Okay, so, what is the DBA to do? Double the server capacity to "see if that helps"?

It didn't, and now the opex of the single most expensive cloud server is 2x what it was and is starting to dwarf everything else... combined.

Maybe it's "just" a bad query. Which one? Under what circumstances? Is it supposed to be doing that much work because that's what the app needs, or is it an error that it's sucking down a gigabyte of data every few minutes?

How is the DBA to know what the usecases are?

The best tools that solve these runtime performance are modern APM tools like Azure App Insights, Open Telemetry, or the like.

Some of these products can be injected into precompiled apps using "codeless attach" methods, and this works... okay at best.

So SysOps takes your code, layers on an APM, sees a long list of potential issues... and the developers "don't care" because they think that this is a SysOps thing.

But if the developer takes an interest and is an involved party, then they can integrate the APM software development kit, "enrich" the logged data, log user names, internal business metadata, etc... They log on to the APM web portal and investigate how their app is running in production, with real-world users instead of synthetic tests, with real data, with "noisy neighbours", and all that.

Now if Bob's queries are slowing down the entire platform, it's a trivial matter to track this down and fix Bob's custom report SQL query that is sucking down SELECT * FROM "MassiveReportView" and killing the entire server.

Troubleshooting, performance, security, etc... are all end-to-end things. Nobody can work in isolation and expect a good end result.

DBAs don't necessarily need telemetry in an app to diagnose an issue with the app's behavior.
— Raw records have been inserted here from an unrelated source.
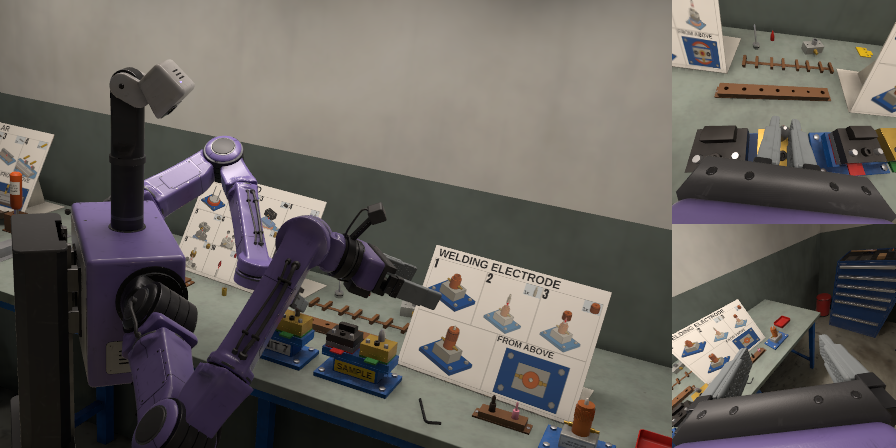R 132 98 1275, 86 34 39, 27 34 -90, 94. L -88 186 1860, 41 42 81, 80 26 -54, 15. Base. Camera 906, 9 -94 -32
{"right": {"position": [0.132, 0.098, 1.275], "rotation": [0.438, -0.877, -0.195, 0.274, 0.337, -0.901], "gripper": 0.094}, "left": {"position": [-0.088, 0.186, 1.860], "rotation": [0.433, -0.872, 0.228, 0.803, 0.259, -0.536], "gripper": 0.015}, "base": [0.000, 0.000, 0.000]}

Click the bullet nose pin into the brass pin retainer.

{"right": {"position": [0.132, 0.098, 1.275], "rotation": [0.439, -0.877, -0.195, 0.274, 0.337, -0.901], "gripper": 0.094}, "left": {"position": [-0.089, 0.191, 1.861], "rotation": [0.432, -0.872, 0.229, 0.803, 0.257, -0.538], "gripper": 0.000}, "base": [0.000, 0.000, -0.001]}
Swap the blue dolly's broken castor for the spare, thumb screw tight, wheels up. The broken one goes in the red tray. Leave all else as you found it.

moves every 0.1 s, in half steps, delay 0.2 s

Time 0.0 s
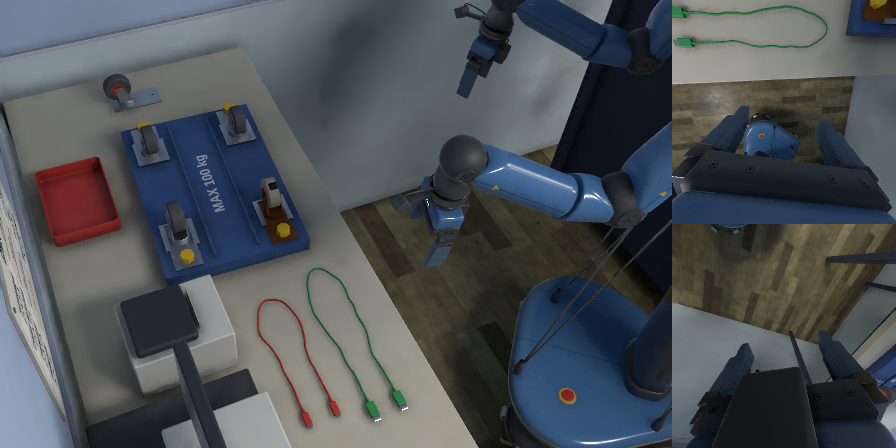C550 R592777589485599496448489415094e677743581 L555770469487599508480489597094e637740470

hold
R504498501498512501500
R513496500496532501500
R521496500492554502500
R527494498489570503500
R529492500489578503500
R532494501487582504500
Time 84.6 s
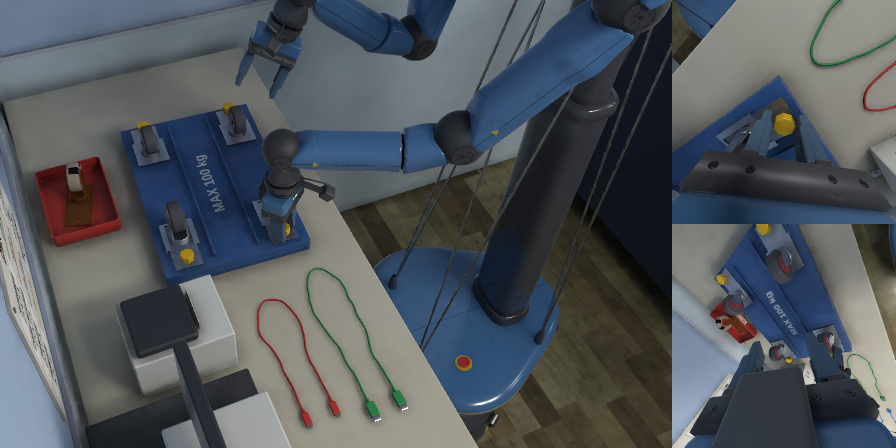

They can run a trace and see some SELECT is running a thousand times a second and deduce that it's being called in a loop over the result set of an earlier query. And they'd be right to say hey, this is an app issue, open a ticket with the developer.

If you put that responsibility on the developer--meaning you expect the dev to diagnose an issue that they introduced in the first place--what kind of result do you think you're going to get?

Layering these demands takes away from the overall quality of the application in my experience. You want an app developer to learn all about Prometheus so the app can have an endpoint with all these custom metrics, okay, and you want structured logging and expect the dev to learn how to use Kibana effectively? All that's a huge cognitive burden that eats a slice of the same pie (their brains) as domain knowledge, language & runtime knowledge, etc.

Get maybe one app developer to specialize, get maybe one app developer to cross-train with ops or monitoring even. But leave most of us out of it.

When you flip that expectation of developer involvement in operations, it exposes how unreasonable that arrangement is. Hey, DBA, the app is sucking up resources. Why don't you crack open an IDE and write a patch for it? What do you mean you don't know Go, what do you mean you don't use Git? Every DBA should know how to attach a debugger to a remote process, shouldn't they?

It's just exploitative. Or at least that's been my experience, so there's my bias.